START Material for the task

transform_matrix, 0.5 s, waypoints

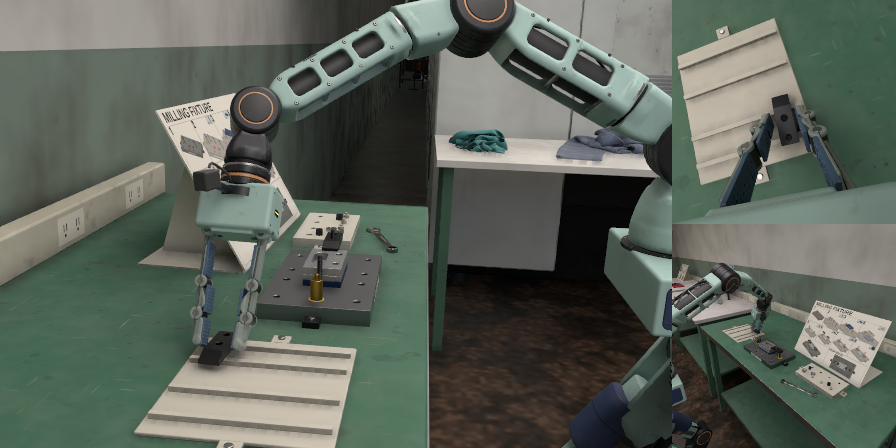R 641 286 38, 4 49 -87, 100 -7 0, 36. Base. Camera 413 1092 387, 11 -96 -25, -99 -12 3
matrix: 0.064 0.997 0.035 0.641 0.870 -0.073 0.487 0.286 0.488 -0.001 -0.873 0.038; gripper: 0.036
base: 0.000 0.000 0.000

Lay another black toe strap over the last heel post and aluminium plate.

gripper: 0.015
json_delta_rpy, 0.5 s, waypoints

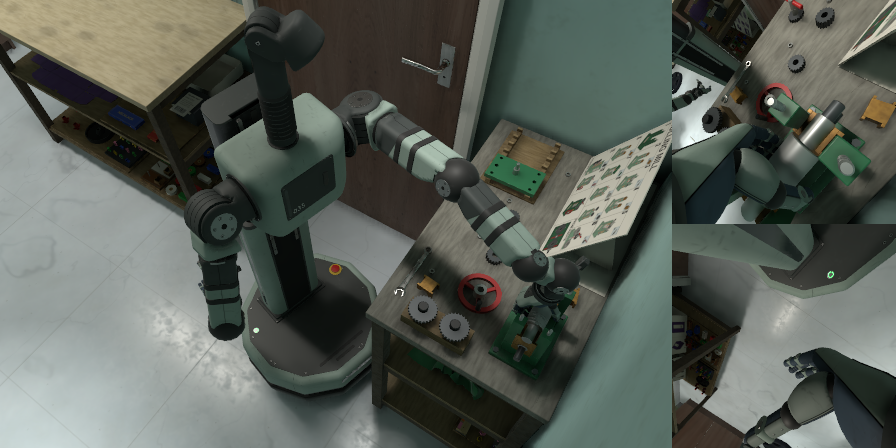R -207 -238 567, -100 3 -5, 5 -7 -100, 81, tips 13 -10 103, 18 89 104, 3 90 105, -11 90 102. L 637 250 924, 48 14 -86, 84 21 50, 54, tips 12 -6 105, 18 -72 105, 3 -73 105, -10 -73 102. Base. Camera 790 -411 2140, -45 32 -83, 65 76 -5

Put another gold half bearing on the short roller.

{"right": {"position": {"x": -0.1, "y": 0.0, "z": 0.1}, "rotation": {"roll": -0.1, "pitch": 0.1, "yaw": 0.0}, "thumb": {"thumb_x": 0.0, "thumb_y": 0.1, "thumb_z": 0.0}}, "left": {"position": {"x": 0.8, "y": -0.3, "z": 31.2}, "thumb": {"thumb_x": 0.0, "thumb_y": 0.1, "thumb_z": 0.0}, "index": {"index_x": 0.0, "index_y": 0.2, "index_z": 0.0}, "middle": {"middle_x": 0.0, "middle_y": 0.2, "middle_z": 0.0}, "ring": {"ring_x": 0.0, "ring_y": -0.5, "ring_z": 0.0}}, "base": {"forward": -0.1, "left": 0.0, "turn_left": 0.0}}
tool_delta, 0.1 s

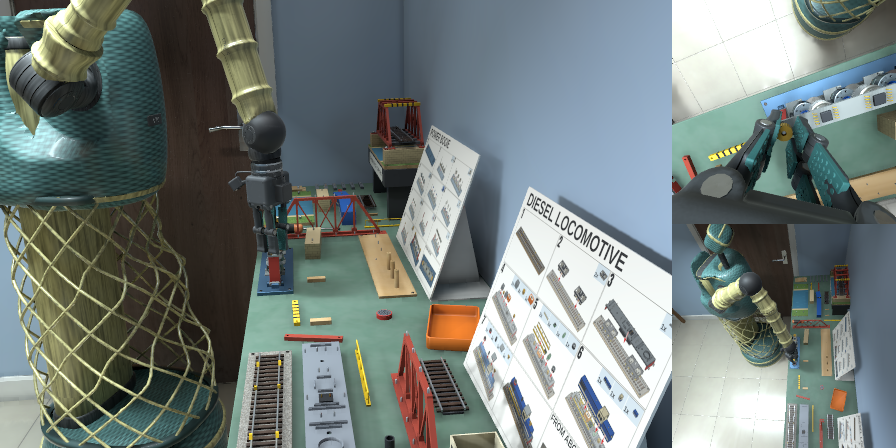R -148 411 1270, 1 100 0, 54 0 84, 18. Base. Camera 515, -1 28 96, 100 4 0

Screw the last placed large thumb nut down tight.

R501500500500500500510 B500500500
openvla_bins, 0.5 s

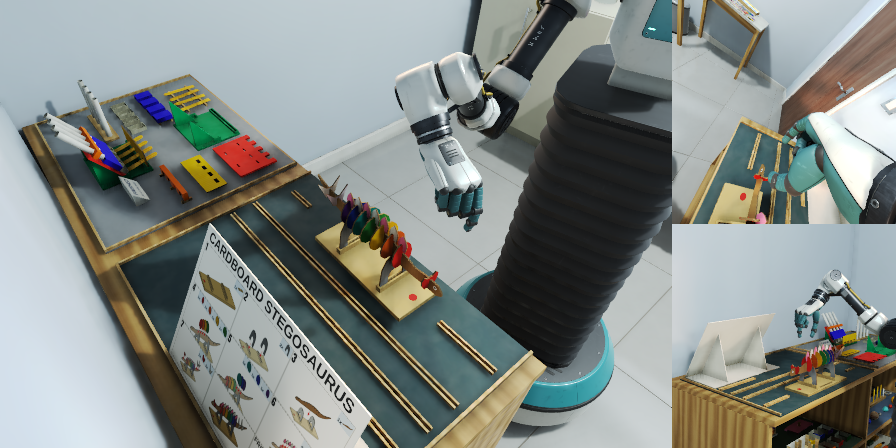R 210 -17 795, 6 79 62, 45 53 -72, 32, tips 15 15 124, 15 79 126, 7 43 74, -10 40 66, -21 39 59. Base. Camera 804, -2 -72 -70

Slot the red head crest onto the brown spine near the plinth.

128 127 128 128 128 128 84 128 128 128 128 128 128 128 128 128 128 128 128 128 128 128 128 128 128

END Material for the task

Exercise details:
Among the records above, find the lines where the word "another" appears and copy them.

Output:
Lay another black toe strap over the last heel post and aluminium plate.
Put another gold half bearing on the short roller.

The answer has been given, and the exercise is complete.